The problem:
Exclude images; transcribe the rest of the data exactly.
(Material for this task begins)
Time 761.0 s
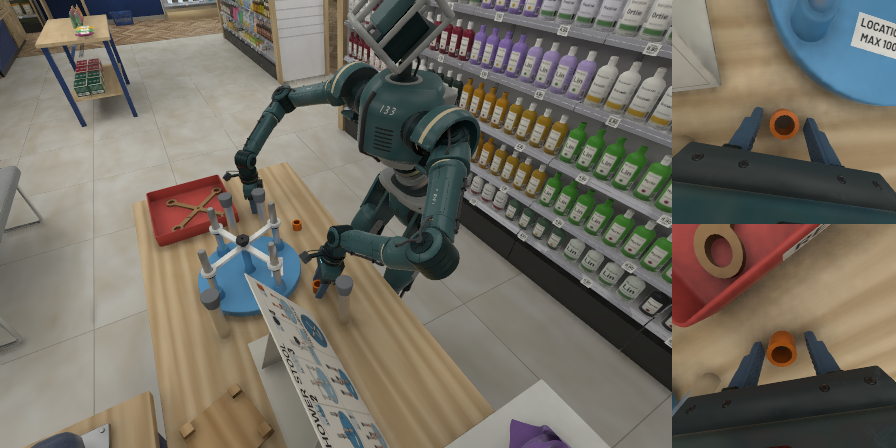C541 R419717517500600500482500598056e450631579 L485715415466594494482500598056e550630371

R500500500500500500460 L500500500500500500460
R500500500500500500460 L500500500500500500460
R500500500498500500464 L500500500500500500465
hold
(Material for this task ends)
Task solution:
Time 761.0 s
C541 R419717517500600500482500598056e450631579 L485715415466594494482500598056e550630371

R500500500500500500460 L500500500500500500460
R500500500500500500460 L500500500500500500460
R500500500498500500464 L500500500500500500465
hold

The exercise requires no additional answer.